Japan's scandal-hit ruling party picks Shigeru Ishiba as next PM
Published 2:05 p.m. Sept. 27, 2024
Japan’s ruling party has elected Shigeru Ishiba as its new leader, positioning the former defence chief as Japan's next leader.
Nine candidates contested for leadership of the conservative Liberal Democratic Party (LDP) after Prime Minister Fumio Kishida announced last month that he would not stand for re-election.
Since the LDP has a parliamentary majority, its party chief will become prime minister and Ishiba is expected to be appointed to the role next week.
The change of guard comes at a turbulent time for the party, which has been rocked by scandals and internal conflicts that disbanded its once-powerful factions.
Ishiba, 67, led in most opinion polls, with this being his fifth and, he said, final bid to lead the LDP, which has ruled Japan for most of the post-war era.
The winner was decided by an internal party vote, rather than a public one. The race started with nine candidates before heading into a run-off between Ishiba and Sanae Takaichi, 63, who vied to become Japan’s first female leader.
Ishiba is in favour of allowing female emperors – a hugely controversial issue opposed by many LDP member and successive governments. His blunt candour and public criticism of Prime Minister Kishida – a rarity in Japanese politics – has rankled fellow party members while resonating with members of the public.
He is well-versed on the machinations of party politics as well as security policies. He offers a safe pair of hands and stability at a moment of flux within the LDP.
What he doesn’t offer is a fresh face for an organisation desperate to reinvent itself and regain public trust amid a stagnant economy, struggling households and a series of political scandals.
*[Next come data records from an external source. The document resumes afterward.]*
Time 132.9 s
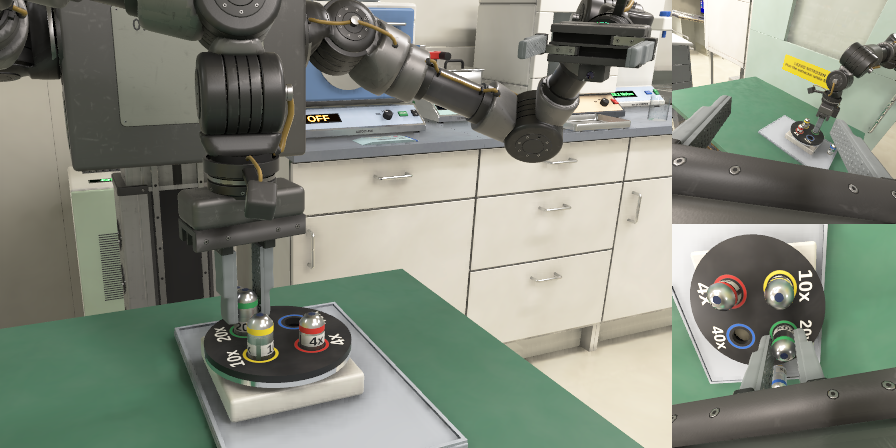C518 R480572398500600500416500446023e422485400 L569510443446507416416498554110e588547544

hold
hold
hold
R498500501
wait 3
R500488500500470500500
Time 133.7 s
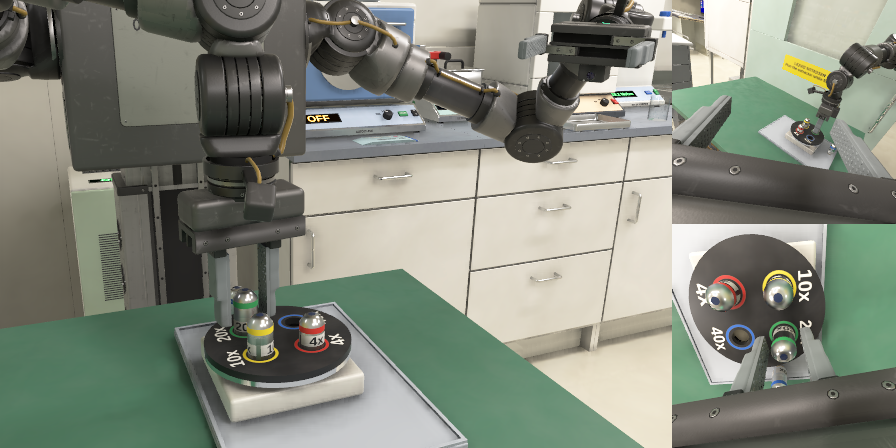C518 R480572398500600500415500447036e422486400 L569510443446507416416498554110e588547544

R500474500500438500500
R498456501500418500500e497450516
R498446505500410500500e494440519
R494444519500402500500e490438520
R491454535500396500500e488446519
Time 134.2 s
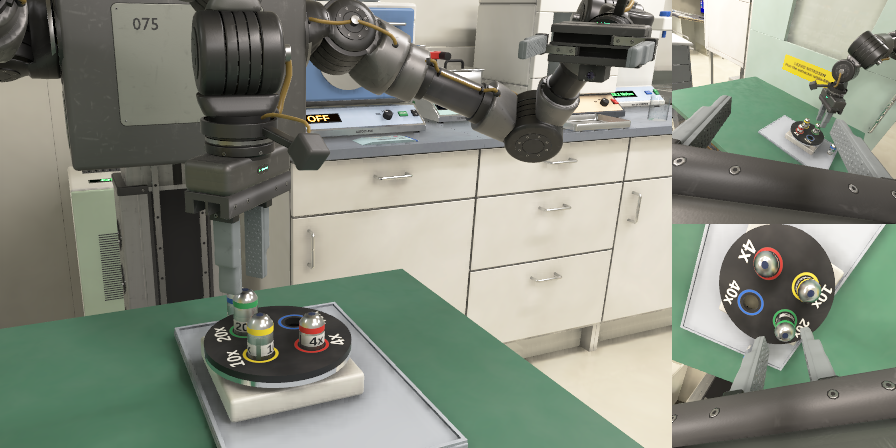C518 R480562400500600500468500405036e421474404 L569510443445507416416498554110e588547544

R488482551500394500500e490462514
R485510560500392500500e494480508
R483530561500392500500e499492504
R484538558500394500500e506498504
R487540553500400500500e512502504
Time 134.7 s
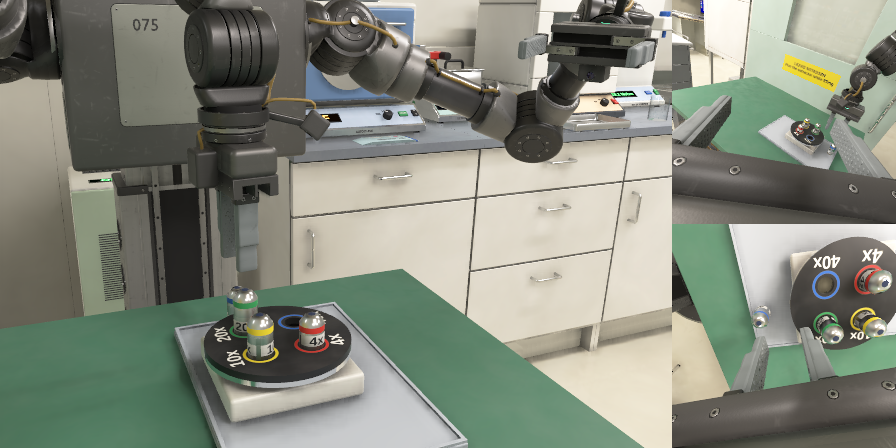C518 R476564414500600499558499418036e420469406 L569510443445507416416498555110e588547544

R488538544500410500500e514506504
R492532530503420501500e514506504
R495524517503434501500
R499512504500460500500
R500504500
His economic strategy includes boosting wages to counter rising prices.
He has said that he reads three books a day and that he prefers doing that instead of mingling with his party colleagues.
Takaichi, on the other hand, was one of two women vying for the LDP leadership, but was also among the more conservative of the candidates.
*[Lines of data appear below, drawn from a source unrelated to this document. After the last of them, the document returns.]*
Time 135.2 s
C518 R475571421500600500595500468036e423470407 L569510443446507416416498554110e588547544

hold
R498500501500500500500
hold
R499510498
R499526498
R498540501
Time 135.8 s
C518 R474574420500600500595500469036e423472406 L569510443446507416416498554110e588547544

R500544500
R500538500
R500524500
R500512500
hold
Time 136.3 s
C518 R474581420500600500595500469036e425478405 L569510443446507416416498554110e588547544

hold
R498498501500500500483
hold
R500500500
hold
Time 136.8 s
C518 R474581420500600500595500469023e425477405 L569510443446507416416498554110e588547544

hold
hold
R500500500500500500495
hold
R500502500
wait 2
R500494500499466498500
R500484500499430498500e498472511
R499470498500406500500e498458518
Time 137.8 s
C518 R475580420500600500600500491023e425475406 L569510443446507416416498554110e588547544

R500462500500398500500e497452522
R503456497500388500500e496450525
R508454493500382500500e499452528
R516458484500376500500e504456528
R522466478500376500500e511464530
A close ally to late former prime minister Shinzo Abe, Takaichi's positions on women's issues are in line with the LDP's policy of having women serve in their traditional roles of being good mothers and wives.
She opposes legislation allowing women to retain their maiden name as well as allowing female emperors.
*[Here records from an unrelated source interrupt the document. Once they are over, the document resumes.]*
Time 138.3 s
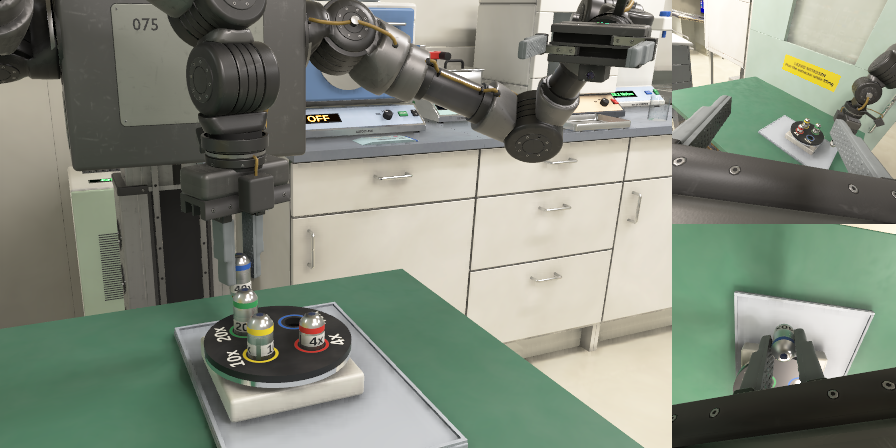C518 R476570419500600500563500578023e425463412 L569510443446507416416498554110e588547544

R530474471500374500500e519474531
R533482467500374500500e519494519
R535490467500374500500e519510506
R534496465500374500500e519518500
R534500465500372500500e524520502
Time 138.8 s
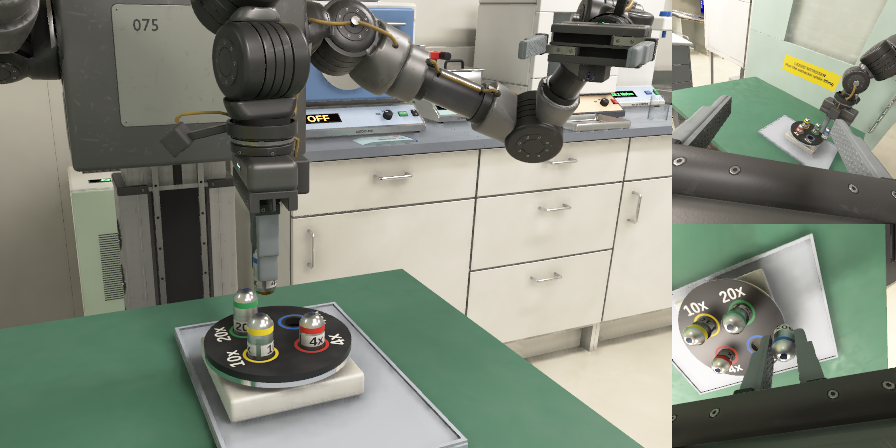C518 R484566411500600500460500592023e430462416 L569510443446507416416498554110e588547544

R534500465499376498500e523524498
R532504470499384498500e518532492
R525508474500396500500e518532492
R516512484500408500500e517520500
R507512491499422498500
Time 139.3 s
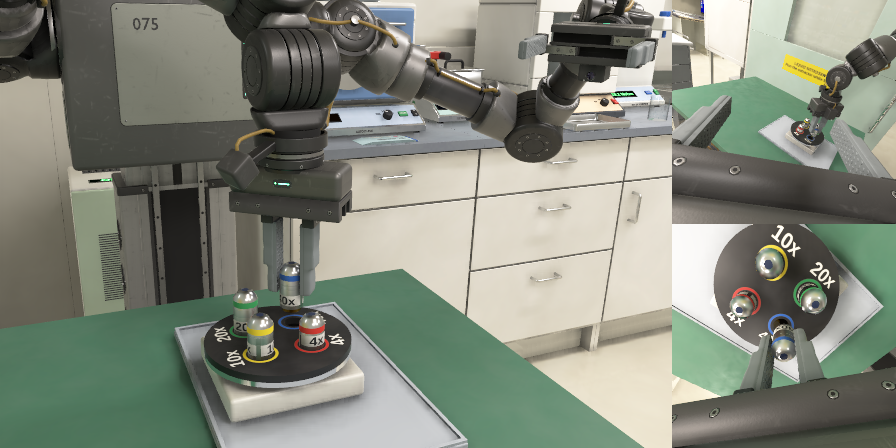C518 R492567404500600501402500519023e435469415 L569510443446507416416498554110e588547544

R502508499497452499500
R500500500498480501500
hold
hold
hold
Consistent among the frontrunners, however, was a pledge to overhaul the LDP - which has held power almost continuously since it was formed in 1955 - in the face of public fury and plummeting approval ratings.
"In the upcoming presidential election, it's necessary to show the people that the Liberal Democratic Party will change," Kishida said at a press conference last month, when announcing his decision not to run for another term.
The LDP leadership contest is not just a race for the top job, but also an attempt to regain public trust that the party has haemorrhaged over the past few months amid a stagnant economy, struggling households and a series of political scandals.
Chief among these scandals are revelations regarding the extent of influence that Japan’s controversial Unification Church wields within the LDP, as well as suspicions that party factions underreported political funding over the course of several years.
The fallout from the political funding scandal led to the dissolution of five out of six factions in the LDP – factions that have long been the party’s backbone, and whose support is typically crucial to winning an LDP leadership election.
Perhaps more salient in the minds of the Japanese public, however, are the country's deepening economic woes.
In the wake of the Covid pandemic, average Japanese families have been feeling the pinch as they struggle with a weak yen, a stagnant economy and food prices that are soaring at the fastest rate in almost half a century.